Because for now notes aren't supported everywhere (and aren't always supported really well), i guess it'd be necessary to at least provide an option to make note-less reports before the checker is enabled by default everywhere. In this case notes contain critical pieces of information and as such cannot be really discarded.

I'm not sure that notes are providing a better user experience here than simply saying that "field x.y->z is never initialized". With notes, the user will have to scroll around (at least in scan-build) to find which field is uninitialized.

Notes will probably also not decrease the number of reports too much because in most cases there will be just one uninitialized field. Though i agree that when there is more than one report, the user will be likely to deal with all fields at once rather than separately.

So it's a bit wonky.

We might want to enable one mode or another in the checker depending on the analyzer output flag. Probably in the driver (`RenderAnalyzerOptions()`).

It'd be a good idea to land the checker into alpha first and fix this in a follow-up patch because this review is already overweight.


================
Comment at: lib/StaticAnalyzer/Checkers/UninitializedObjectChecker.cpp:292
+  if (!IsChecked)
+    hasUnintializedFields();
+  return UninitFields;
----------------
Why is checking done lazily in the first place? Are there many situations in which we want to construct the object but never do the actual scan?

If it was actually necessary, i would have split out the side effect of this getter into a separate private method.


================
Comment at: lib/StaticAnalyzer/Checkers/UninitializedObjectChecker.cpp:346
+    // If this is a pointer or reference type.
+    if (V.getAs<Loc>()) {
+      if (isPointerOrReferenceUninit(FR, {LocalChain, FR}))
----------------
Please check the type explicitly, and then assert that the value is a `Loc`. There are a lot of nuances that you don't want to be dealing with here (eg. `ObjCObjectPointerType`, which can be present in C++ as well because Objective-C++ is a thing, is not a `PointerType` or a `ReferenceType`, but it is modeled with a `Loc`).


================
Comment at: lib/StaticAnalyzer/Checkers/UninitializedObjectChecker.cpp:352
+
+    // At this point the field is a fundamental type.
+    if (isFundamentalUninit(V)) {
----------------
Please formalize what you mean by a fundamental type and assert that. You probably mean something like "an integer or a floating-point number or maybe an enum or, well, bool".

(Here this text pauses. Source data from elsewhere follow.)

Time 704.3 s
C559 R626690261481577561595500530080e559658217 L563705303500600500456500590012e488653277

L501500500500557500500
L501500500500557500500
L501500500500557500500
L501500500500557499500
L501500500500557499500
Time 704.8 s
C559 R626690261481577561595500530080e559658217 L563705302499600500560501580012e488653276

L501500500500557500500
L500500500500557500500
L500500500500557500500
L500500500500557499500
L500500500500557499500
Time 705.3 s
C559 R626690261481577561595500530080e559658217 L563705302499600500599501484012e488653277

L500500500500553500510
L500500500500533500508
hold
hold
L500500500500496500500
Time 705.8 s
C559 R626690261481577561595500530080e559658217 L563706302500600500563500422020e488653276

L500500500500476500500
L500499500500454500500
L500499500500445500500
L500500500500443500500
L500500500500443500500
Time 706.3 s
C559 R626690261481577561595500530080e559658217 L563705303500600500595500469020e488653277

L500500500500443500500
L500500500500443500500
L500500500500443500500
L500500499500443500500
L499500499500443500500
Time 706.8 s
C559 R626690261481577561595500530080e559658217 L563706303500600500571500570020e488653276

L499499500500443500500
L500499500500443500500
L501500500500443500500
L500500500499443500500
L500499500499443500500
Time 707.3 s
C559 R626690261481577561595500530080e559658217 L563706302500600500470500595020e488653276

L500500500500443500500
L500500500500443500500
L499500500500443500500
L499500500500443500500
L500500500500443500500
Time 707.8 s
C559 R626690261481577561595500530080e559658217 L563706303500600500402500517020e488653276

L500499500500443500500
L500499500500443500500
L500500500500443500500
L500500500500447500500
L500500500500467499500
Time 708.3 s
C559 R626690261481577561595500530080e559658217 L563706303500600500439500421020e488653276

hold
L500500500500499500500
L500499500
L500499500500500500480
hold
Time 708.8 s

I suspect that many cases here are missed (complex types, vector types, ...).


================
Comment at: lib/StaticAnalyzer/Checkers/UninitializedObjectChecker.cpp:359-372
+  // Checking bases.
+  const auto *CXXRD = dyn_cast<CXXRecordDecl>(RD);
+  if (!CXXRD)
+    return ContainsUninitField;
+
+  for (const CXXBaseSpecifier BaseSpec : CXXRD->bases()) {
+    const auto *Base = BaseSpec.getType()->getAsCXXRecordDecl();
----------------
Are there many warnings that will be caused by this but won't be caused by conducting the check for the constructor-within-constructor that's currently disabled? Not sure - is it even syntactically possible to not initialize the base class?


================
Comment at: lib/StaticAnalyzer/Checkers/UninitializedObjectChecker.cpp:384
+bool FindUninitializedFields::isPointerOrReferenceUninit(
+    const FieldRegion *FR, FieldChainInfo LocalChain) {
+
----------------
Please assert here that `FR` is a pointer/reference-type field.


================
Comment at: lib/StaticAnalyzer/Checkers/UninitializedObjectChecker.cpp:386
+
+  SVal V = StoreMgr.getBinding(S, loc::MemRegionVal(FR));
+
----------------
As i mentioned above, you can simply store a `ProgramStateRef` within `FindUninitializedFields`. In this case this code will be simplified to `State->getSVal(FR)`.


================
Comment at: lib/StaticAnalyzer/Checkers/UninitializedObjectChecker.cpp:405-406
+  SVal DerefdV = StoreMgr.getBinding(S, V.castAs<Loc>());
+  while (Optional<Loc> L = DerefdV.getAs<Loc>())
+    DerefdV = StoreMgr.getBinding(S, *L);
+
----------------
Is this loop guaranteed to terminate? Is something like `void *v; v = &v;` possible?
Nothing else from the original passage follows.